Rewriting the Rules of Hardware Engineering with AI

How AI-native tools are transforming aerospace, automotive, and defense in just months

2 min read

In this episode of Build to Succeed, Arena CEO and Co-Founder Pratap Ranade takes us inside the high-stakes worlds of aerospace, defense, and automotive—where failure is not an option and speed, safety, and precision rule the day.

From his early ambitions to work at NASA, through influential roles at McKinsey and Palantir, Pratap has built his career on tackling the hardest problems in hardware engineering. Today, with Arena, he’s building AI-native tools that help operators turn massive streams of industrial data into fast, actionable decisions.

“We’ve built a new kind of intelligence that’s available on tap,” says Pratap. “This isn’t about AI eating jobs—it’s about problems that were too hard becoming solvable. A 10-year problem can now he tackled in 2 months.”

From Data Overload to Decision Power

Traditional BI tools simply can’t keep pace with the data volume, speed, and complexity in multi-site industrial operations. Arena’s systems are built from the ground up for this reality—designed to process, interpret, and act on data in real time. “AI isn’t an invention—it’s a discovery. We’ve built systems that show emergent intelligence, not by design, but by complexity and scale,” Pratap explains.

Instead of replacing people, Arena’s systems work alongside operators, giving them the insights and speed they need to make critical decisions in real time.

One of Arena’s most radical approaches is the creation of multi-agent swarms, digital ‘societies’, where AI agents interact and evolve strategies through structured interaction. This is how they tackled emergent problem-solving capabilities that adapt to real world challenges in ways pre-programmed systems can’t: “We’re building multi-agent swarms—like Petri dishes of digital societies—where emergent behavior evolves through structured interaction,” he reflects. 

The Future of Applied AI in Industry

Arena’s work isn’t about hypothetical future AI; it’s about operational advantages today, where it’s already transforming operations in industries where the stakes couldn’t be higher. Whether it’s predicting component failures before they happen, optimizing assembly line performance, or improving safety protocols in real time, the impact is measurable and immediate.

In industries where physics won’t forgive mistakes, AI done right is a competitive advantage we can’t ignore, moving the needle where speed and accuracy are mission critical.

If the future of engineering lies in speed, safety, and adaptability, Arena is showing what that future looks like—today.

Want to learn more insights? Listen to the full episode here!

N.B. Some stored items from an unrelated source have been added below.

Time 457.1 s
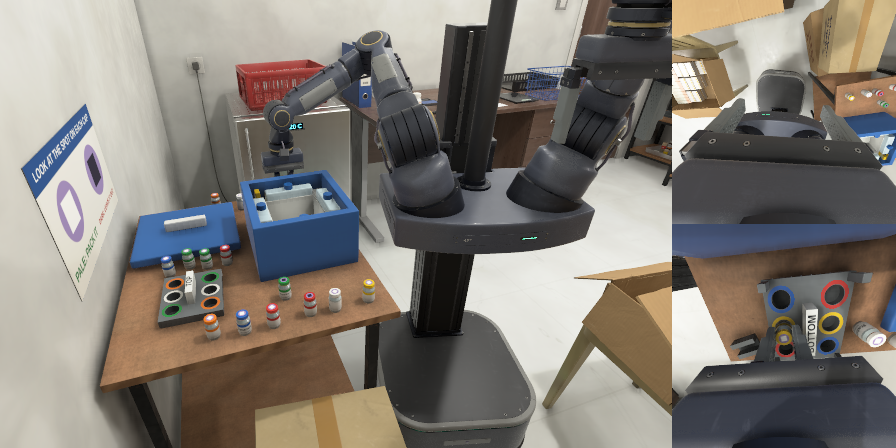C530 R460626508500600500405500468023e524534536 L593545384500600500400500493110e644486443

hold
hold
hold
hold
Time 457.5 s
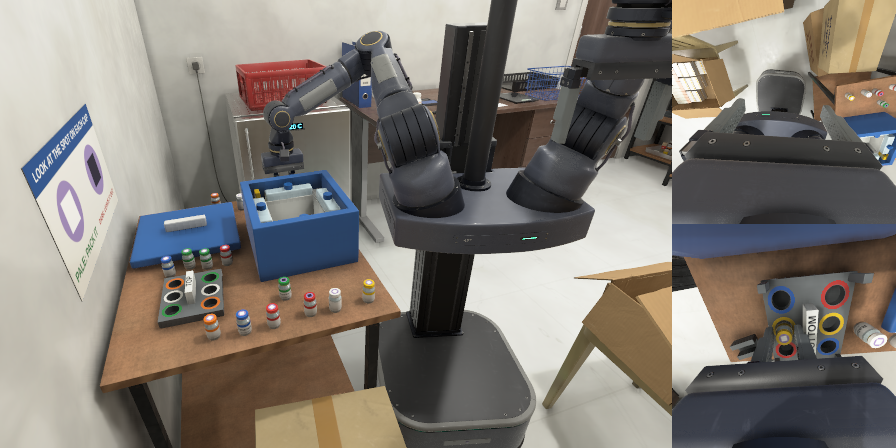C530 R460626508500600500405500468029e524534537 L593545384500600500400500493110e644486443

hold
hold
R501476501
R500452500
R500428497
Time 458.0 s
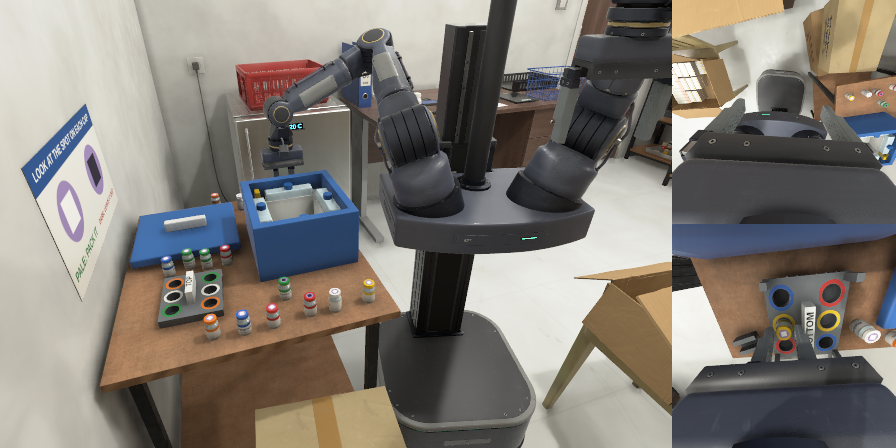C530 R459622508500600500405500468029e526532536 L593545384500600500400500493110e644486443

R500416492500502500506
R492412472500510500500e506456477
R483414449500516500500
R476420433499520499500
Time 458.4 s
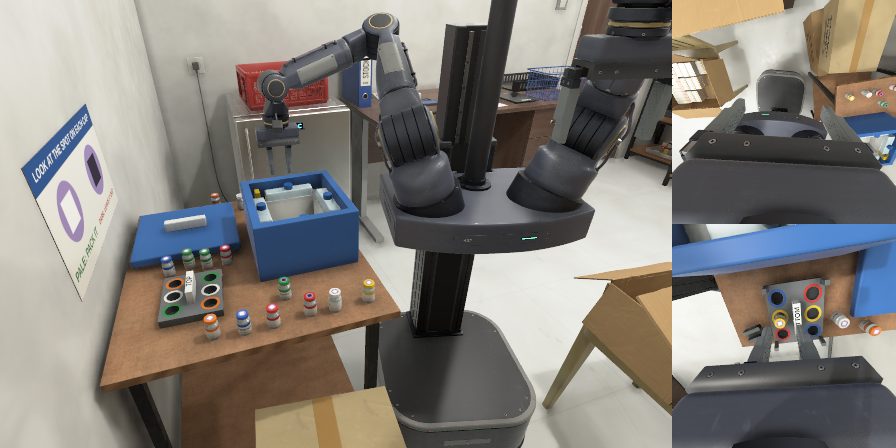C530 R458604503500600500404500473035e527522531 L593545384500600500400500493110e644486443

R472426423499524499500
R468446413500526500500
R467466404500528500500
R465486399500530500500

Frequently Asked Questions

What is Arena and what does it do?

Arena is an AI-native company led by CEO and Co-Founder Pratap Ranade. It builds tools that help operators in aerospace, defense, and automotive turn massive streams of industrial data into fast, actionable decisions in real time.

How does Arena describe its approach to AI?

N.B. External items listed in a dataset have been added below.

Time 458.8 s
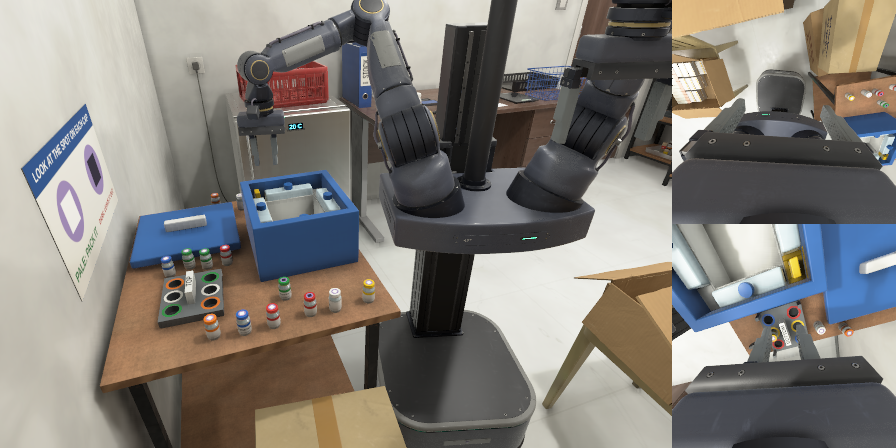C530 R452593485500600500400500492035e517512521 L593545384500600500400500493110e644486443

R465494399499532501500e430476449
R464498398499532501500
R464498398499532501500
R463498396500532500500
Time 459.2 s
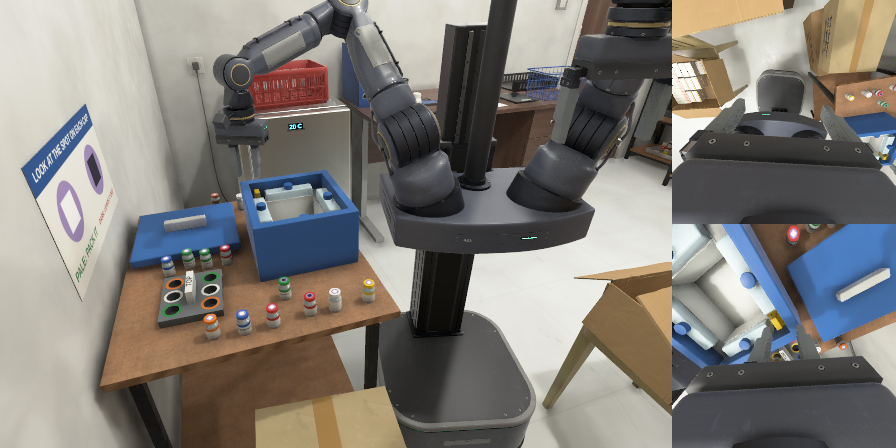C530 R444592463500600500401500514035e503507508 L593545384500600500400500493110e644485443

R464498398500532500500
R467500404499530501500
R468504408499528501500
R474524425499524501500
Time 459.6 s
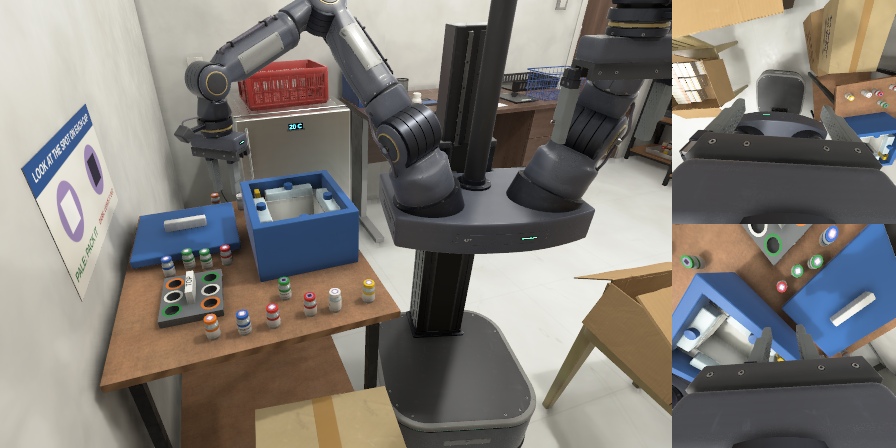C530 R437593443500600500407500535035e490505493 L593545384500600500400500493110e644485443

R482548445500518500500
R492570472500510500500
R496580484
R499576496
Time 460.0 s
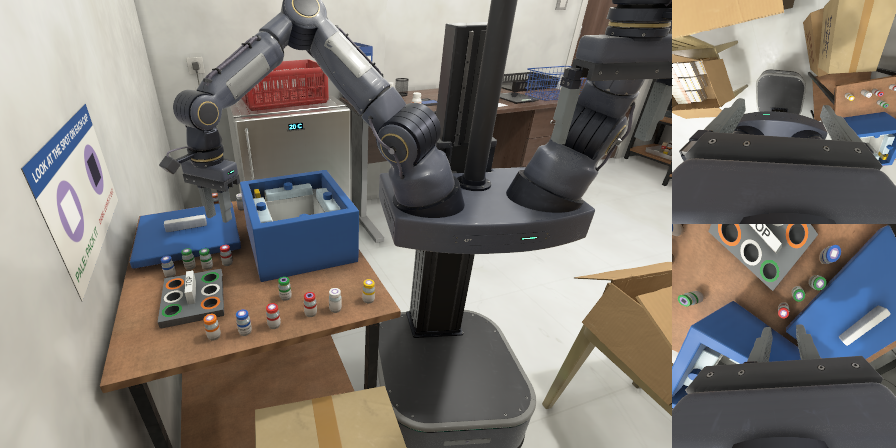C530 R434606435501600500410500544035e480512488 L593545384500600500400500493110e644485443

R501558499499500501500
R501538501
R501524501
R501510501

Pratap Ranade describes AI as a discovery rather than an invention. Arena's systems show emergent intelligence that arises from complexity and scale, working alongside operators instead of replacing them.

What are multi-agent swarms?

Multi-agent swarms are what Pratap calls digital societies of AI agents that interact and evolve strategies through structured interaction. He compares them to Petri dishes, where emergent behavior produces problem-solving capabilities that pre-programmed systems cannot match.

Why are traditional BI tools insufficient for industrial operations?

Traditional BI tools cannot keep pace with the data volume, speed, and complexity in multi-site industrial operations. Arena's systems are built from the ground up to process, interpret, and act on that data in real time.

What kinds of outcomes does Arena enable in industry?

Arena's work delivers operational advantages today, including predicting component failures before they happen, optimizing assembly line performance, and improving safety protocols in real time.

How fast can complex engineering problems be solved with this approach?

According to Pratap, problems that once took 10 years can now be tackled in 2 months.